Download or read book Labor Mobility written by Andres Donangelo and published by . This book was released on 2016 with total page 38 pages. Available in PDF, EPUB and Kindle. Book excerpt: Labor mobility is the flexibility of workers to walk away from an industry in response to better opportunities. I develop a model in which labor flows make bad times worse for shareholders who are left with capital that is less productive. The model shows that firms face greater operating leverage by providing flexibility to mobile workers. I construct an empirical measure of labor mobility consistent with the model and document an economically significant cross-sectional relation between mobility, operating leverage, and stock returns. I find that firms in mobile industries earn returns over 5% higher than those in less mobile industries.Measure of labor mobility used in the paper is available in my website.

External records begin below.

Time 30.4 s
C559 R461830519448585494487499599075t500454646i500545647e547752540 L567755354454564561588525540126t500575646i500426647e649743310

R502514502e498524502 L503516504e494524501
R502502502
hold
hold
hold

Book Sectoral Labor Reallocation and Return Predictability

Download or read book Sectoral Labor Reallocation and Return Predictability written by Esther Eiling and published by . This book was released on 2018 with total page 61 pages. Available in PDF, EPUB and Kindle. Book excerpt: Sectoral labor reallocation shocks change the optimal allocation of workers across industries. We find that a proxy for this type of labor market shocks has very strong and robust predictive power for future stock market returns. In predictive regressions, the one-year out-of-sample R2 is as high as 14.88%. We propose a production-based asset pricing model that links the return predictability to time-varying labor adjustment costs. When human capital is tied to the industry, hiring workers from other industries involves more search and training costs. Hence, sectoral reallocation shocks lead to lower returns to hiring and therefore lower future stock returns.